After fanning COVID fears, China must now allay them

Dec. 3, 2022 Updated Sat., Dec. 3, 2022 at 8:54 p.m.

Protesters march along a street during a rally for the victims of a deadly fire as well as a protest against China's harsh COVID-19 restrictions in Beijing on November 28, 2022.  (TRIBUNE NEWS SERVICE)
Protesters march along a street during a rally for the victims of a deadly fire as well as a protest against China's harsh COVID-19 restrictions in Beijing on November 28, 2022. (TRIBUNE NEWS SERVICE)
By Keith Bradsher New York Times

For nearly three years, the Chinese government deployed its considerable propaganda apparatus to fan fears about COVID to justify large-scale quarantines, frequent mass testing and the tracking of more than 1 billion people.

As Chinese authorities now shift their approach to the pandemic, they face the task of downplaying those fears.

Until the past week, during which there were rallies voicing extraordinary public opposition to the stringent “zero-COVID” rules, government officials and state media were still emphasizing the most ominous medical news about the pandemic.

And just 1½ weeks ago, the vice premier overseeing the government’s COVID responses, Sun Chunlan, said that “anyone who should be tested must be tested, and no one should be left behind.”

But as local governments hurry to dismantle testing requirements and start hauling away curbside testing booths, Sun changed tack Wednesday.

“China’s pandemic prevention faces a new situation and new tasks, given the weakening severity of the omicron variant,” she said.

China faces a challenging moment in its pandemic response, experts say, in large part because of muddled messaging.
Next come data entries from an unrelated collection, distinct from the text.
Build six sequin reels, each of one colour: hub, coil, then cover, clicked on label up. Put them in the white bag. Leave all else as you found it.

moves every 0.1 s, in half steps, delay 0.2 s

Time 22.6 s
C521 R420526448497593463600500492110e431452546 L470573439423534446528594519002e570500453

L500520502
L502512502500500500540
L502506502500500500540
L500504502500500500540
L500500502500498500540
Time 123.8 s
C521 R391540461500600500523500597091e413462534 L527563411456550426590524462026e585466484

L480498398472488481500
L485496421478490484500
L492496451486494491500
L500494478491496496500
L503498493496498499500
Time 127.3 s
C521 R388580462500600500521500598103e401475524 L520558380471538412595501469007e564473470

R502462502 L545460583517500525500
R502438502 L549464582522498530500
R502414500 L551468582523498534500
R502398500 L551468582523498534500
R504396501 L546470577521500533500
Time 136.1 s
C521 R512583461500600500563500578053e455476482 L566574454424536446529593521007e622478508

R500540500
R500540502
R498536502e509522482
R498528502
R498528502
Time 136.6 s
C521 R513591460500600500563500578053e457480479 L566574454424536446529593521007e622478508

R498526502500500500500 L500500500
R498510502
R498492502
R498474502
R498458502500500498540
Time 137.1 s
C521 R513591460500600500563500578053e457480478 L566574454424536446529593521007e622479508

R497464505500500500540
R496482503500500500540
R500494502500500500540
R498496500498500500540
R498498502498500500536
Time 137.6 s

The government has failed to take many proven public health measures, such as aggressive campaigns for full vaccination, leaving many citizens of the world’s most populous nation at risk.

In June, China’s top leader, Xi Jinping, had personally affirmed that sacrifices were needed to stop the spread of COVID.

Beijing is rapidly moving to lighten the burden of COVID restrictions.

Some neighborhood committees are beginning to let residents stay home if they or their family members are infected, instead of transporting them to makeshift hospitals, vast stadiums or long rows of shipping containers – standard procedure since the early months of the pandemic.

Chengdu, Guangzhou, Tianjin, Beijing, Chongqing and Shenzhen have all lifted requirements in the past several days for residents to show negative COVID tests before taking the subway or entering other public places.

Guiding public opinion in a new direction will not be easy for China, because state media had effectively suppressed any suggestion that COVID might be manageable.

“Until recently, the experts were all geared to supporting the policy against COVID,” said Dali Yang, a political scientist at the University of Chicago. “The media is suddenly going all the way in the direction that the virus has mutated and is less pathogenic.”